The effectiveness of this process depends heavily on the quantity and quality of labeled training data, the consistency of annotation practices, and the similarity between training data and real-world inputs.

If a model is trained on modern, high-resolution photographs and later applied to degraded historical scans, its performance may decrease.

Predictions remain probabilistic. The system estimates how likely an image belongs to a category or contains a certain object. These estimates do not represent certainty or human-level interpretation.

Common computer vision tasks

Computer vision supports several tasks. Although these tasks differ in output format, they share a common foundation: learning statistical mappings from pixel patterns to structured outputs.

Image classification

Image classification assigns an entire image to a predefined category.

Examples:

Identifying whether an image contains a manuscript, a map, or a photograph
Classifying archival photos by type (portrait, landscape, event)

Object detection

Object detection identifies specific objects within an image and locates them, often using bounding boxes.

Examples:

Detecting faces or human figures in historical photographs (detection is not identity recognition)
Locating repeated visual elements in digitized collections, such as stamps, seals, or illustrations
Detecting pedestrians, vehicles, or traffic signs in autonomous driving systems

Object detection is more complex than simple classification because it requires both identification and spatial localization.

Optical Character Recognition (OCR)

OCR converts images of text into machine-readable text.

Examples:

Converting scanned newspapers into searchable documents
Extracting text from archival letters

OCR performance depends heavily on image quality, font type, language, layout structure, etc.

Image captioning

Image captioning systems generate short textual descriptions of images.

Examples:

Generating draft alt text for accessibility
Producing brief descriptive text to support search and discovery

These systems typically combine computer vision models with natural language generation models. However, generated descriptions may omit important context, reflect biases in training data, or introduce inaccuracies.

Limitations and Risks

Training data bias may lead to unequal performance across demographic groups.
Historical materials may differ significantly from the datasets on which models were trained.
Visual systems may misclassify rare, ambiguous, or degraded objects.
Privacy concerns may arise when analyzing user-uploaded images or surveillance footage.

Hands on: Exploring Face Detection

Goal: Evaluate how computer vision detects faces using a pre-built demo.

Visit the Microsoft Azure Vision demo: https://portal.vision.cognitive.azure.com/demo/face-detection

Use the sample images provided on the page. You do not need to sign in or upload your own photo.

Click different sample images and observe how the system draws bounding boxes around detected faces.

Reflect on the following:

Does the system correctly detect all visible faces?
Does it detect faces when they are partially obscured?
What information does the system output besides face location, if any?
What ethical or privacy concerns might arise if similar systems were applied to large-scale digitized collections?
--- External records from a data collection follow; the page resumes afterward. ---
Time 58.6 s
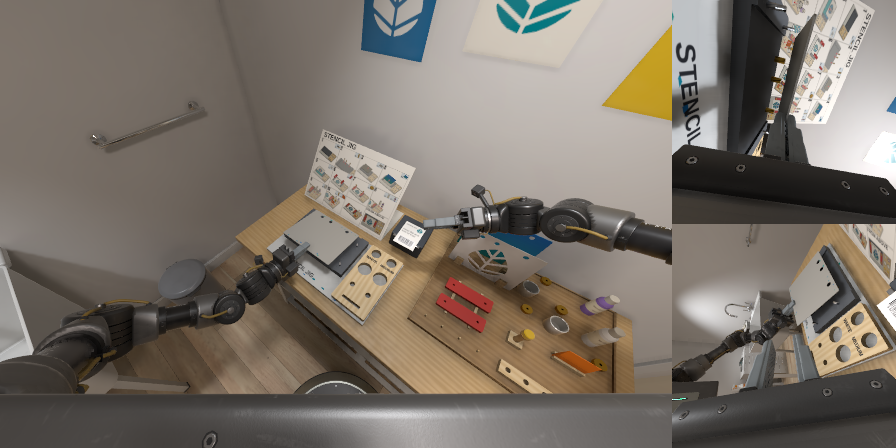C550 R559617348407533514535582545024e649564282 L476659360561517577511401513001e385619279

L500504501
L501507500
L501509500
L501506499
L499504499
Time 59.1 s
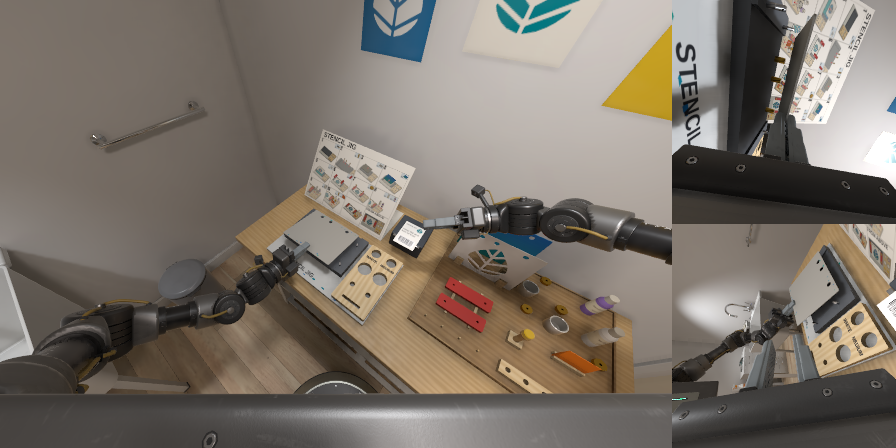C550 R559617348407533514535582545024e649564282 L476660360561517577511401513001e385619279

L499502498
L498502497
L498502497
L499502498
This demo performs face detection, which means locating faces in an image. It does not identify who the person is. Consider the difference between detecting a face and recognizing identity.

Hands on: Visual Recognition with Google Images

Goal: Observe how computer vision connects visual input to search, ranking, and information retrieval systems.

Visit: https://images.google.com/

Click the camera icon and upload an image of your choice.

Step 1: Upload the image and examine the full results page.

Step 2: Observe what the system returns: - Does it generate a textual description or summary? - Does it identify a specific person, place, or object? - Does it provide contextual information (e.g., location, historical background)? - Does it display visually similar images?

Reflect on the following:

Is the system producing a single answer or a structured set of ranked results?
What additional information sources appear to be integrated (e.g., web content, knowledge panels)?
How might computer vision be combined with search indexing and ranking algorithms?
What assumptions does the system make when presenting a summary at the top of the page?
Could incorrect identification affect how users interpret the image?

Further information

Why Computer Vision Is a Hard Problem for AI

Natural language processing

Natural language processing (NLP) refers to computational methods for analyzing and generating human language. NLP systems work primarily with text and sometimes speech converted into text.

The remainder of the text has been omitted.